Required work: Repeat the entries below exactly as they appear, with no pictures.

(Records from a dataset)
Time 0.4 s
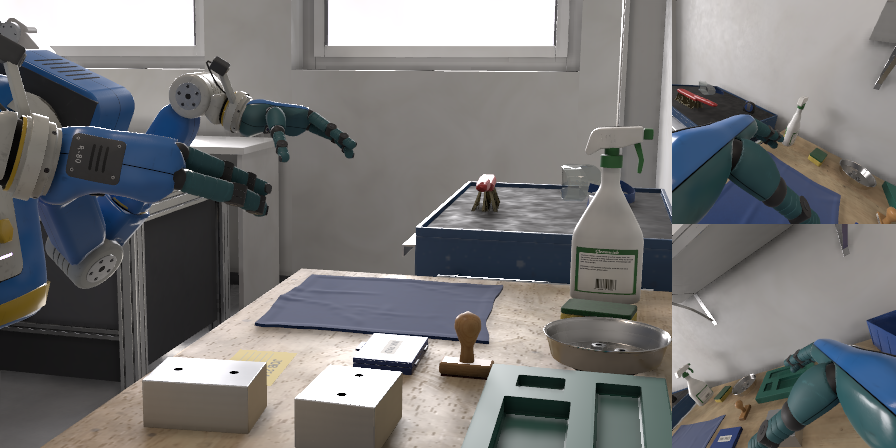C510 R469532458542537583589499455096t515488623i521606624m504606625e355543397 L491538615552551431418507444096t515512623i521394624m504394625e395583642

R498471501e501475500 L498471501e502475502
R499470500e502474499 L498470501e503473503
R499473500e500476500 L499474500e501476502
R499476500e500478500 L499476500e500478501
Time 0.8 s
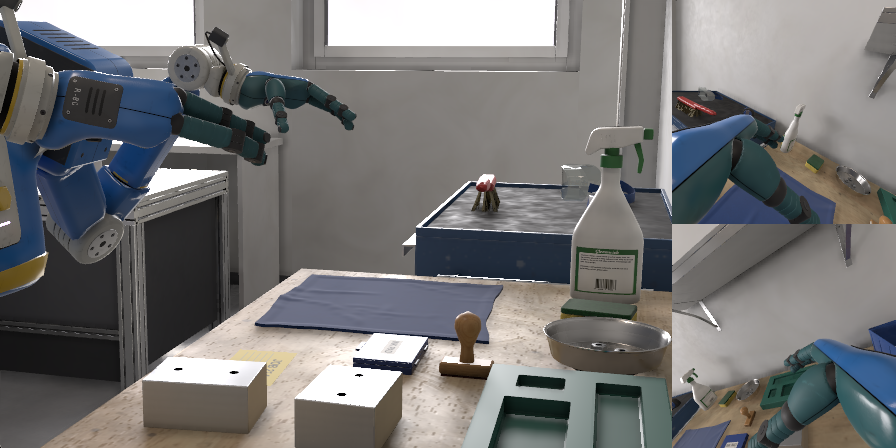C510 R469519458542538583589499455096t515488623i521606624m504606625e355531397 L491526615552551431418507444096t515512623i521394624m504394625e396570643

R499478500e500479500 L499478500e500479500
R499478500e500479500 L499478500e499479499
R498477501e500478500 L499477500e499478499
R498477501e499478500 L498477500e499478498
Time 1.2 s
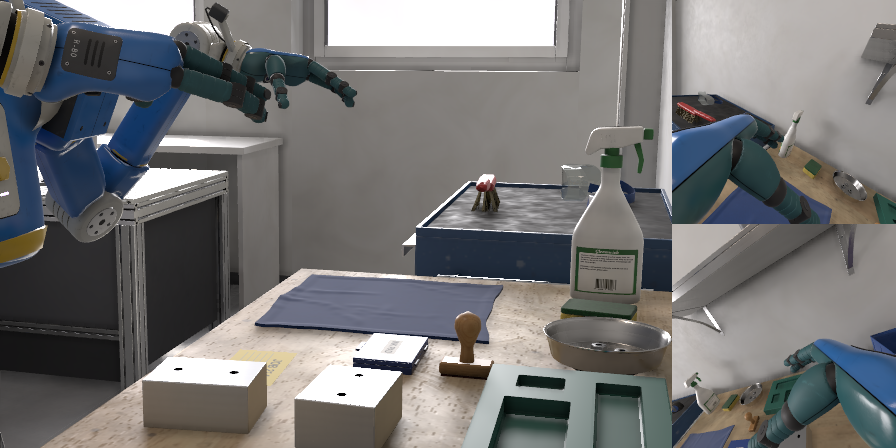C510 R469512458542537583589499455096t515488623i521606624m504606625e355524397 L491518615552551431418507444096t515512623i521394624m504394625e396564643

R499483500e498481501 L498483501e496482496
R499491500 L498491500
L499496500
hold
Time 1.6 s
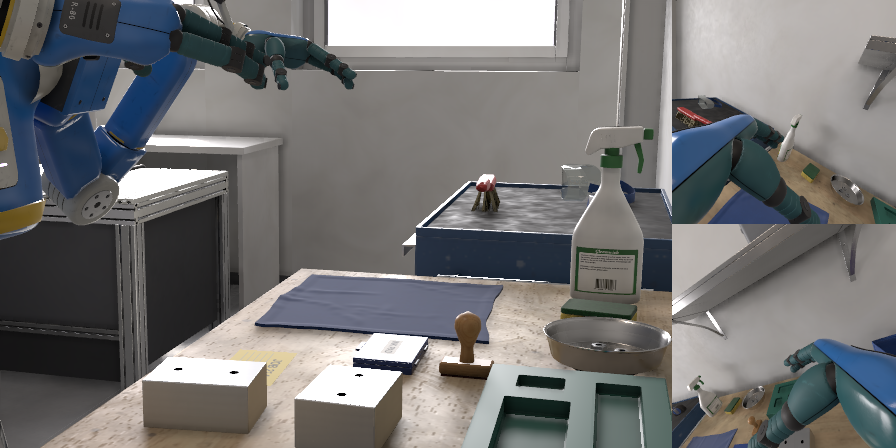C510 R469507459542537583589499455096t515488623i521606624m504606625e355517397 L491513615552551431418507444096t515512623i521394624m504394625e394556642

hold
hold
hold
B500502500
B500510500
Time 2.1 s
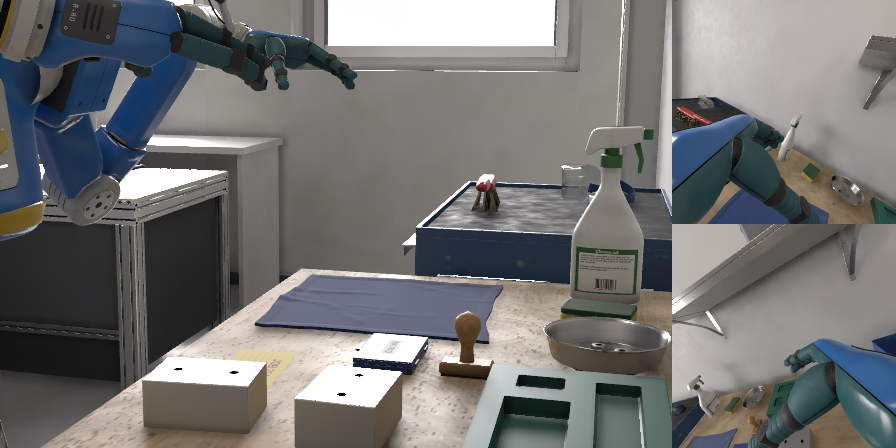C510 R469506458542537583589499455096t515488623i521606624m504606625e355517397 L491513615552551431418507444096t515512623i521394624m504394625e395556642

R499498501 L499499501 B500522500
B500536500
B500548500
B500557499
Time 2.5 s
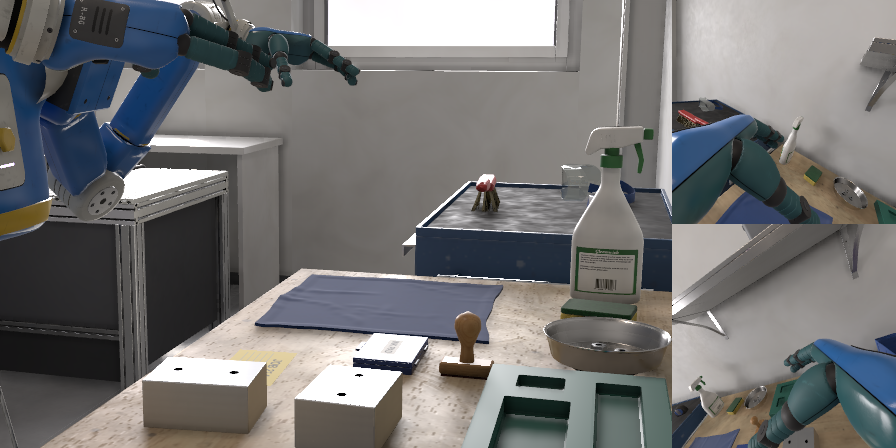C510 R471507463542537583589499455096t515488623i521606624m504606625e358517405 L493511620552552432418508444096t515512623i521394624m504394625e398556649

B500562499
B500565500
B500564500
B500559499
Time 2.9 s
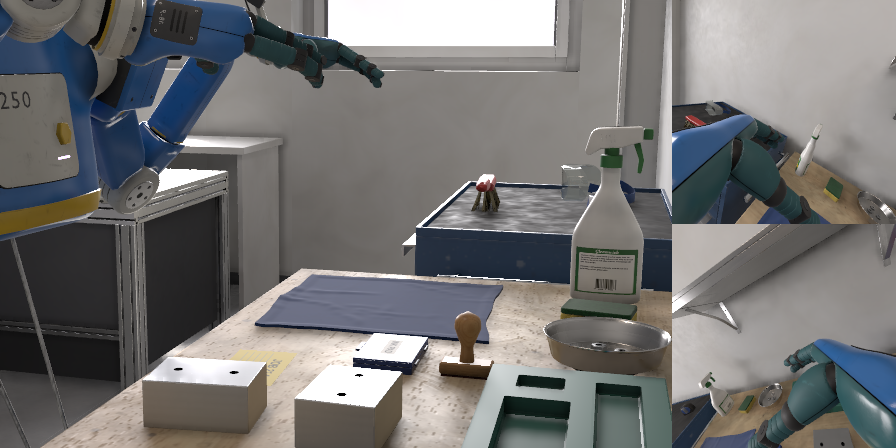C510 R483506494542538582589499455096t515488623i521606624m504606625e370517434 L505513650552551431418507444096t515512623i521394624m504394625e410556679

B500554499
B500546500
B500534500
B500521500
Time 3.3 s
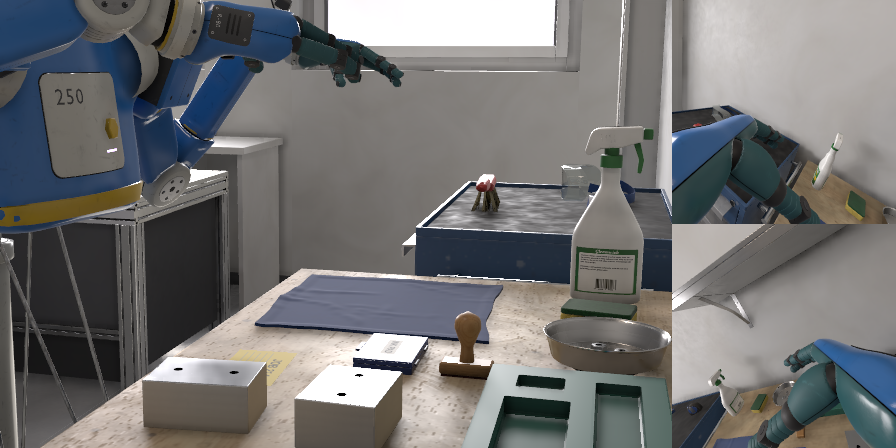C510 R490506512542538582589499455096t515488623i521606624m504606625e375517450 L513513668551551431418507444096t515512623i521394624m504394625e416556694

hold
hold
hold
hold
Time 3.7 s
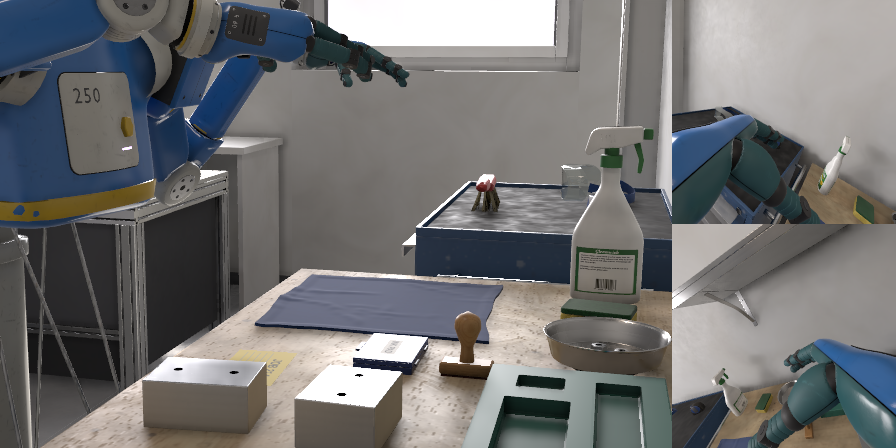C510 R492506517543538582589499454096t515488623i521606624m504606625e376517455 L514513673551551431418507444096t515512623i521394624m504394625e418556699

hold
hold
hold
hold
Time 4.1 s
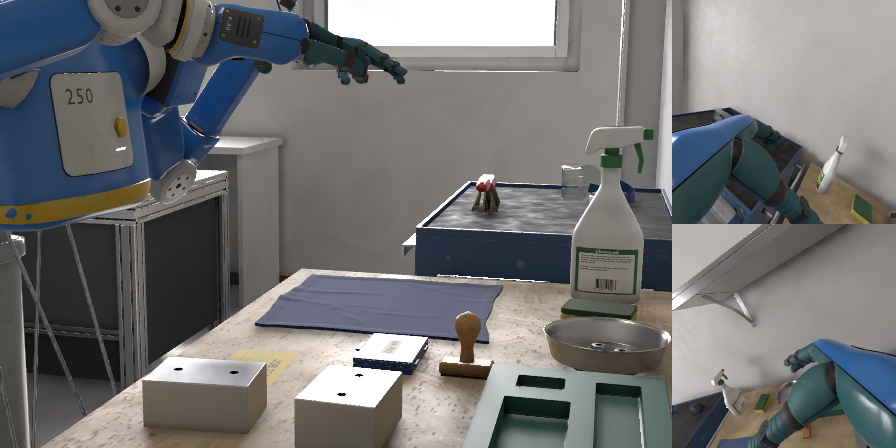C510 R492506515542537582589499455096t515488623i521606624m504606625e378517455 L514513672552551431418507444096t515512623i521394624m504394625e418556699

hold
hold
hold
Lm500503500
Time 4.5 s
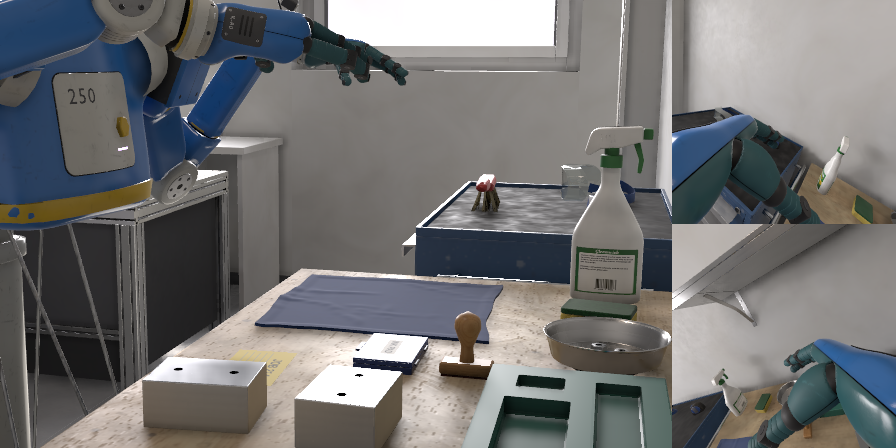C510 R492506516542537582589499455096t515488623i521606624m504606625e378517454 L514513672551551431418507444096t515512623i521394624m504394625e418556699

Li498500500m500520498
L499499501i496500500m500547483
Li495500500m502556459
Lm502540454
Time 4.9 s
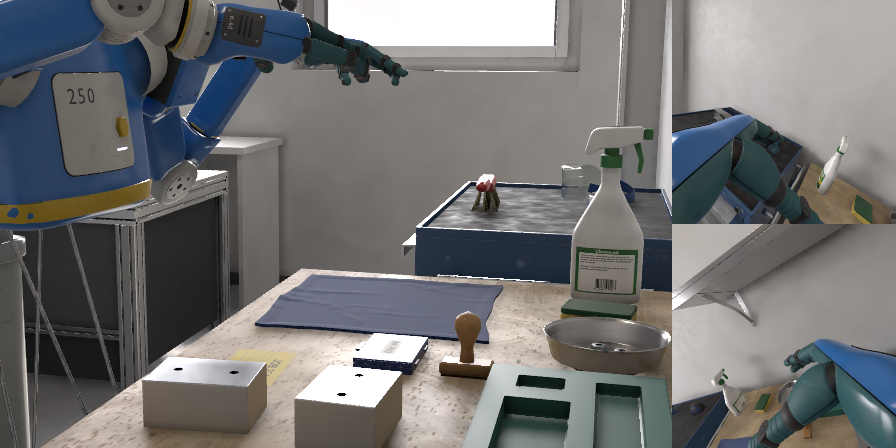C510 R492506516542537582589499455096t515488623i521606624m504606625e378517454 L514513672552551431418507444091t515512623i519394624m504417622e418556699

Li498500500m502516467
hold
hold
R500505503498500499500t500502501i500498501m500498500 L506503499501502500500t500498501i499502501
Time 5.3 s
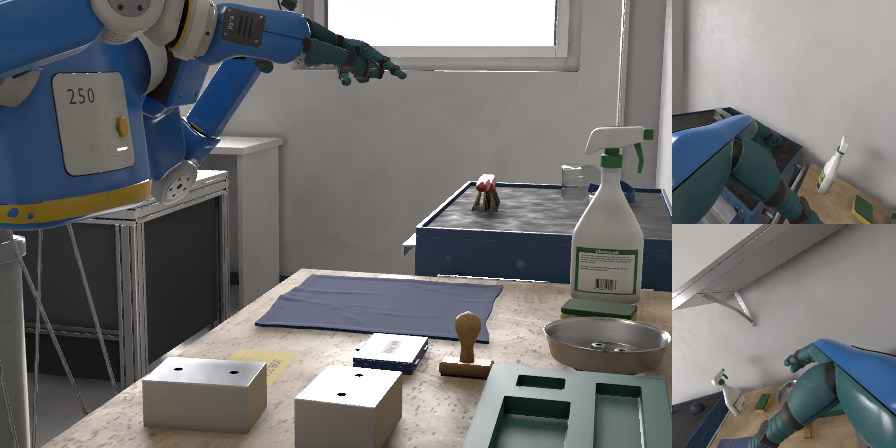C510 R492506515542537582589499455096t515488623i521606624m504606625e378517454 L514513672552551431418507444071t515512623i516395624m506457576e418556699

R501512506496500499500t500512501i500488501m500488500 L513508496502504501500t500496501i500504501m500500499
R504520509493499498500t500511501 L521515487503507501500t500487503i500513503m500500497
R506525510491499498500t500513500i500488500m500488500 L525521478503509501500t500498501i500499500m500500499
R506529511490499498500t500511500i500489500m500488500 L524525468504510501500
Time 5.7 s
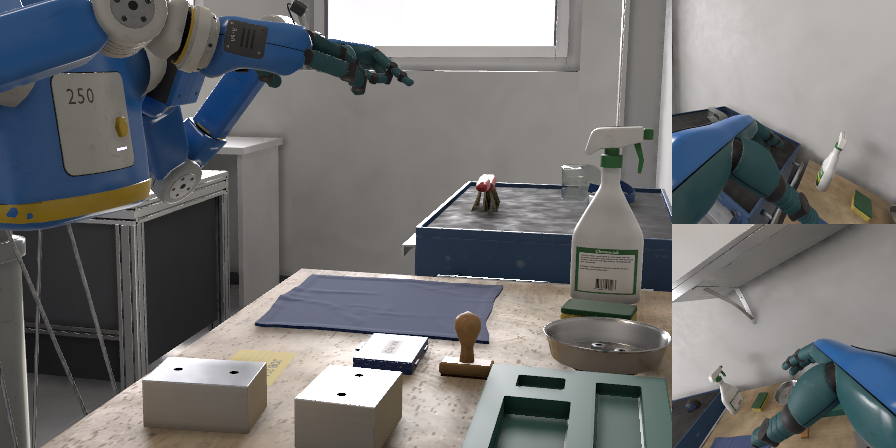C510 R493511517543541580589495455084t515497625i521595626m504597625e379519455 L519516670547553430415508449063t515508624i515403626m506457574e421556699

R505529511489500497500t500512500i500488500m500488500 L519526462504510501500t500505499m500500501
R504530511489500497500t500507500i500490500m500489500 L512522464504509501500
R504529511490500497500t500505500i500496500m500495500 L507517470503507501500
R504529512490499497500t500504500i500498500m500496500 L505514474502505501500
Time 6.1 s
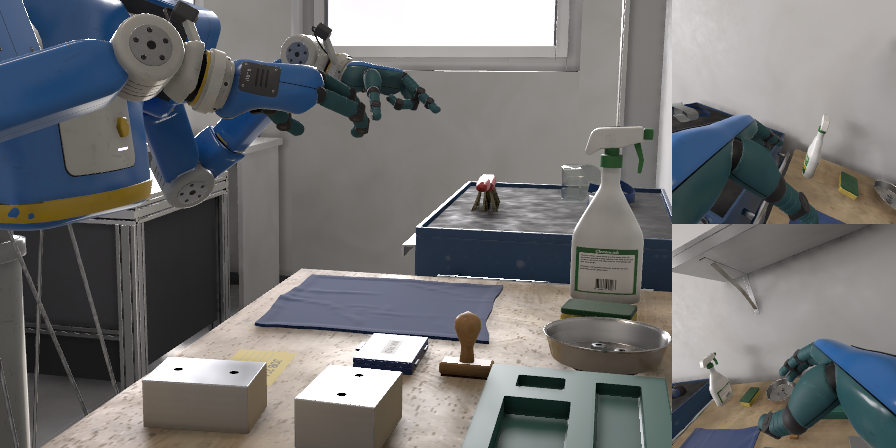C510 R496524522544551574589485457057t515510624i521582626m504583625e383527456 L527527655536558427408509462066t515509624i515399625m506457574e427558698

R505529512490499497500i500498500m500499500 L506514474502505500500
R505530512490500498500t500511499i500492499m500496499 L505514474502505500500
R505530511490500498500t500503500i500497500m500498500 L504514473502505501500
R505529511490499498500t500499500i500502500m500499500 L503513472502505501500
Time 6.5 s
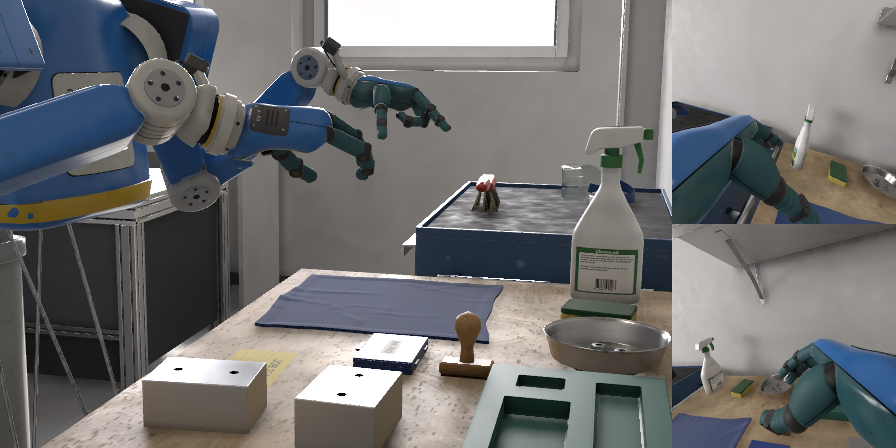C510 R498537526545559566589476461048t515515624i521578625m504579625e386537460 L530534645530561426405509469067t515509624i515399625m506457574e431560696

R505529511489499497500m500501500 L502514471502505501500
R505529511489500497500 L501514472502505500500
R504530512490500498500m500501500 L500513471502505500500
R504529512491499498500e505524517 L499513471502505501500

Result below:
Time 0.4 s
C510 R469532458542537583589499455096t515488623i521606624m504606625e355543397 L491538615552551431418507444096t515512623i521394624m504394625e395583642

R498471501e501475500 L498471501e502475502
R499470500e502474499 L498470501e503473503
R499473500e500476500 L499474500e501476502
R499476500e500478500 L499476500e500478501
Time 0.8 s
C510 R469519458542538583589499455096t515488623i521606624m504606625e355531397 L491526615552551431418507444096t515512623i521394624m504394625e396570643

R499478500e500479500 L499478500e500479500
R499478500e500479500 L499478500e499479499
R498477501e500478500 L499477500e499478499
R498477501e499478500 L498477500e499478498
Time 1.2 s
C510 R469512458542537583589499455096t515488623i521606624m504606625e355524397 L491518615552551431418507444096t515512623i521394624m504394625e396564643

R499483500e498481501 L498483501e496482496
R499491500 L498491500
L499496500
hold
Time 1.6 s
C510 R469507459542537583589499455096t515488623i521606624m504606625e355517397 L491513615552551431418507444096t515512623i521394624m504394625e394556642

hold
hold
hold
B500502500
B500510500
Time 2.1 s
C510 R469506458542537583589499455096t515488623i521606624m504606625e355517397 L491513615552551431418507444096t515512623i521394624m504394625e395556642

R499498501 L499499501 B500522500
B500536500
B500548500
B500557499
Time 2.5 s
C510 R471507463542537583589499455096t515488623i521606624m504606625e358517405 L493511620552552432418508444096t515512623i521394624m504394625e398556649

B500562499
B500565500
B500564500
B500559499
Time 2.9 s
C510 R483506494542538582589499455096t515488623i521606624m504606625e370517434 L505513650552551431418507444096t515512623i521394624m504394625e410556679

B500554499
B500546500
B500534500
B500521500
Time 3.3 s
C510 R490506512542538582589499455096t515488623i521606624m504606625e375517450 L513513668551551431418507444096t515512623i521394624m504394625e416556694

hold
hold
hold
hold
Time 3.7 s
C510 R492506517543538582589499454096t515488623i521606624m504606625e376517455 L514513673551551431418507444096t515512623i521394624m504394625e418556699

hold
hold
hold
hold
Time 4.1 s
C510 R492506515542537582589499455096t515488623i521606624m504606625e378517455 L514513672552551431418507444096t515512623i521394624m504394625e418556699

hold
hold
hold
Lm500503500
Time 4.5 s
C510 R492506516542537582589499455096t515488623i521606624m504606625e378517454 L514513672551551431418507444096t515512623i521394624m504394625e418556699

Li498500500m500520498
L499499501i496500500m500547483
Li495500500m502556459
Lm502540454
Time 4.9 s
C510 R492506516542537582589499455096t515488623i521606624m504606625e378517454 L514513672552551431418507444091t515512623i519394624m504417622e418556699

Li498500500m502516467
hold
hold
R500505503498500499500t500502501i500498501m500498500 L506503499501502500500t500498501i499502501
Time 5.3 s
C510 R492506515542537582589499455096t515488623i521606624m504606625e378517454 L514513672552551431418507444071t515512623i516395624m506457576e418556699

R501512506496500499500t500512501i500488501m500488500 L513508496502504501500t500496501i500504501m500500499
R504520509493499498500t500511501 L521515487503507501500t500487503i500513503m500500497
R506525510491499498500t500513500i500488500m500488500 L525521478503509501500t500498501i500499500m500500499
R506529511490499498500t500511500i500489500m500488500 L524525468504510501500
Time 5.7 s
C510 R493511517543541580589495455084t515497625i521595626m504597625e379519455 L519516670547553430415508449063t515508624i515403626m506457574e421556699

R505529511489500497500t500512500i500488500m500488500 L519526462504510501500t500505499m500500501
R504530511489500497500t500507500i500490500m500489500 L512522464504509501500
R504529511490500497500t500505500i500496500m500495500 L507517470503507501500
R504529512490499497500t500504500i500498500m500496500 L505514474502505501500
Time 6.1 s
C510 R496524522544551574589485457057t515510624i521582626m504583625e383527456 L527527655536558427408509462066t515509624i515399625m506457574e427558698

R505529512490499497500i500498500m500499500 L506514474502505500500
R505530512490500498500t500511499i500492499m500496499 L505514474502505500500
R505530511490500498500t500503500i500497500m500498500 L504514473502505501500
R505529511490499498500t500499500i500502500m500499500 L503513472502505501500
Time 6.5 s
C510 R498537526545559566589476461048t515515624i521578625m504579625e386537460 L530534645530561426405509469067t515509624i515399625m506457574e431560696

R505529511489499497500m500501500 L502514471502505501500
R505529511489500497500 L501514472502505500500
R504530512490500498500m500501500 L500513471502505500500
R504529512491499498500e505524517 L499513471502505501500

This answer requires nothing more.